I do want to uplift that in my experience and study elements of culture absolutely can carry on in the blood, especially because culture is closely interwoven with the ecologies our genetics developed in.
For example, I am aware of multiple cases of cross-continental adoptions where introducing access to their ancestral diet / cultural foods vastly improved their health. Food culture especially is so deeply connected to the land, which is deeply connected to the biologies of genetics that developed and thrived in those climates and in relationship with those plants.
On a personal/anecdotal level, I have found out many years later that artistic "habits" I fell into naturally were connected to root cultural practices I wasn't aware of explicitly. For example, singing teachers have been trying to train the Sean nós "hum" on the consonants, nasal tonage, and other elements of traditional Irish singing out of me my whole life. It wasn't until my adulthood that I discovered Sean nós singing and heard experts speaking about stylistic elements of that tradition that had been the bane of my choral teachers trying to get me to sing "right" in a European operatic or musical theatre styling.
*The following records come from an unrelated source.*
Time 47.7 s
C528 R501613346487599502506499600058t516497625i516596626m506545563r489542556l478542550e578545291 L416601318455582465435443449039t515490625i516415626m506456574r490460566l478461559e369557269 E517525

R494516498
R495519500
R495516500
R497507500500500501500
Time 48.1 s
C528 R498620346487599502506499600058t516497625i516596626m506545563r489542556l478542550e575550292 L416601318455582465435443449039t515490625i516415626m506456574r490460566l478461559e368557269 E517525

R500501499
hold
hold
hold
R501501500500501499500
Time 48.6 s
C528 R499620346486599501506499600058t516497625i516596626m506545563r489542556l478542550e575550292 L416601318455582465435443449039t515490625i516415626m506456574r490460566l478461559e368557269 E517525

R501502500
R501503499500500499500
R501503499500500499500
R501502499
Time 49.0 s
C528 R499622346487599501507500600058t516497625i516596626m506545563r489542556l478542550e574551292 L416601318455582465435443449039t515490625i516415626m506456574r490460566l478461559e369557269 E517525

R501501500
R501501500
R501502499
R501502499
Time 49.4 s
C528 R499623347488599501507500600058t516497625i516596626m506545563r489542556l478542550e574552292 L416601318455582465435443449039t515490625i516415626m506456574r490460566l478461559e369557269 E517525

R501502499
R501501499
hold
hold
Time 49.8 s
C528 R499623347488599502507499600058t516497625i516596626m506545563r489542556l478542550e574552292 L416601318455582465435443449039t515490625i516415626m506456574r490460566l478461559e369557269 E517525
There's also a growing body of evidence in epigenetics for the lives of our ancestors shaping who we become in many ways, even in instances (like cross-cultural adoption and mass displacement or assimilation) where people are completely disconnected from their blood families and root cultures.
Love the article! Just want to uplift that bit of nuance, highlighting the ways that our ancestors live within us.
You use the term "Afro-Gael", but unless one has Gael blood, I should think "merely" speaking Gaelic to be an insufficient condition for *becoming* a Gael. Like if I went to school to learn the Micmac tongue, I wouldn't become a Micmac!